The month of May here in the Northeast got off to a slow start, but now the spring flowers are bursting out, and the summer perennials have now grown into small mounds. Some of our perennials haven't even emerged yet like the hardy hibiscus. Still no signs of them. I think they are one of the last perennials to emerge.
I want to highlight the Lily-of-the-Valley in this post seeing as that's the flower for the Month of May.
This is a very sweet scented plant with lovely little hanging, white bells. This plant is poisonous (like many other plants) so be careful when handling it. Also, because of it's strong scent children might be attracted to the plant so be mindful if children are in the area of where it is growing. It likes cool temperatures and it is native to Asia, Europe and the southern Appalachian Mountains in the United States.
I have a few patches of this flower growing in my back yard. It spreads by sending out stems called pips or rhizomes underground. It prefers the shade, but will grow in sun. It can be used as a ground cover. However, I found that it is pretty slow growing and if you have other ground covers in the same area they might overtake it and eventually crowd it out. Because we have a large yard I have not found it to be invasive in areas where we planted it, but it has been reported as being invasive in some areas.
It grows to about 6-12 inches tall. When the leaves emerge in the spring they appear like a tight rolled up stalk. The flowers usually only last about a week or so, and occasionally it will form a red berry in late summer containing white seeds. For all the years I've had this plant I have seldom seen the berries on it. Children may be attracted to the berries because of the color, but they are also highly poisonous.
After the flowers die back the leaves will stay green in your garden until fall. The leaves are sword shaped and are very tender in the spring, but get a little tougher and thicker throughout the growing season.
The wedding bouquet carried by Catherine (Kate) Middleton to Prince William featured the Lily-of-the-Valley flowers.
If you would like to know what your flower is for the month you were born in, and what it symbolizes you can find it in this chart: Birth Flower.
Another prolific spring flower is the Forget-Me-Not.
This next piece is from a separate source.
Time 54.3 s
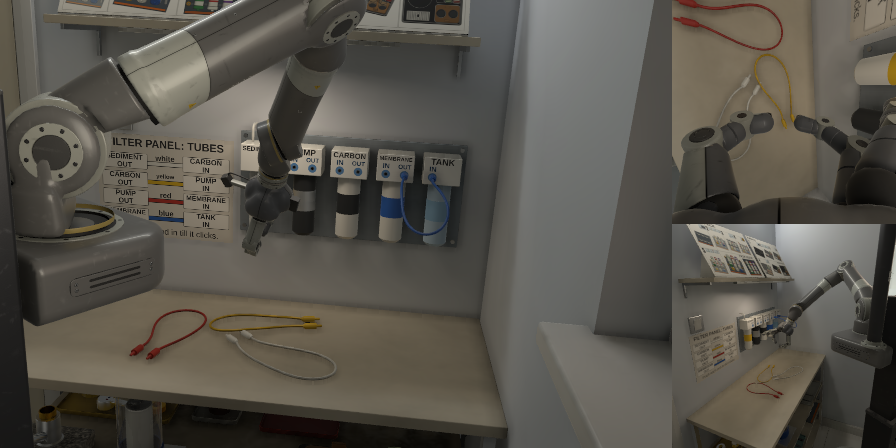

The Forget-Me-Not (Myosotis Sylvatcia) is a little blue flower on stems that are from 8 to 12 inches high. Occasionally you will see some pink or white flowers in the group. The flowers are pretty tiny but appear in large clusters.
A tip for lilacs that I just read recently (but can't remember where and I would like to credit the source) is that if you have rhododendrons and azaleas growing in your yard and they are doing great, then you probably can't grow lilacs. Your soil is probably too high in acid. Lilacs like a low acid soil.
Also, don't be afraid to cut lots of lilacs off your bushes when they are in bloom for yourself or a friend. Trimming these bushes keeps them healthy and will provide you with lots of blooms the following year.